Dali’s penchant for double-imagery again rears its eye-fooling head, this time in the middle distance. Do you see a mountain range whose foreground offers up a body of water that spills out onto the expanse of sandy beach? Or, instead, do you see pieces of fruit in a bowl?

 

Moreover, what about that beach? Is it a beach? Or is it a table, over which part of an abandoned white cloth hangs?

 

For many years I’ve enjoyed seeing this beautifully painted canvas, my eye inevitably drawn to that realistically rendered but somewhat enigmatic cloth. What exactly is it doing there?
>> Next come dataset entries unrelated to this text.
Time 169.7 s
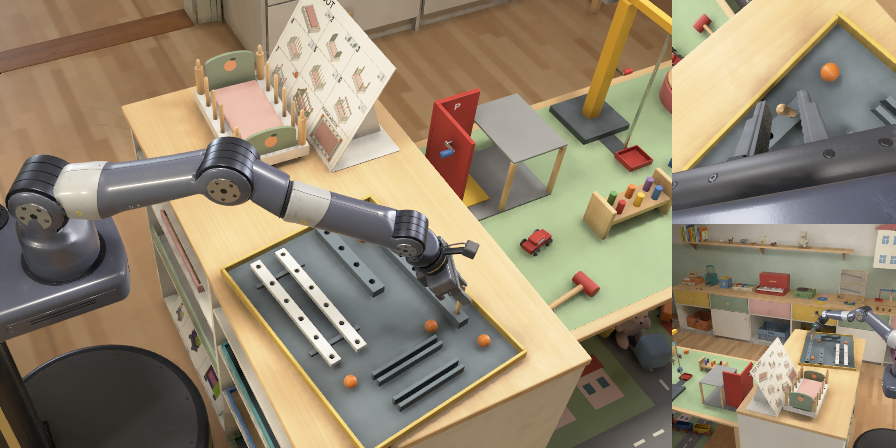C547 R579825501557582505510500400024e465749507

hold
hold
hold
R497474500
Is it merely a random item, and thus part and parcel with the phenomenon of dreaming? Perhaps.

 

But some observers have pointed out that the cloth approximates the shape of a bird: its wing flopped over the beach’s (table’s) edge, its beak pointing to the west. Do you see it? Do you buy it? Or is this merely someone thinking he or she sees something that wasn’t actually intended? Personally, I think any resemblance to a flying bird is purely coincidental.

 

Indeed, Dali was told often by fans that they saw this, that, and the other in certain details of his works. Often he’d reply, “You ees having one very good idea – but Dali nevair theenk of it!”

 

Is it a bird? Is it a silk cloth? Is it something else? Oh, the joy of this man’s art! Be it a Dali painting, a Dali print, a Dali sculpture, or works in other mediums. As Dali used to quip, “Never a dully moment with Dali!”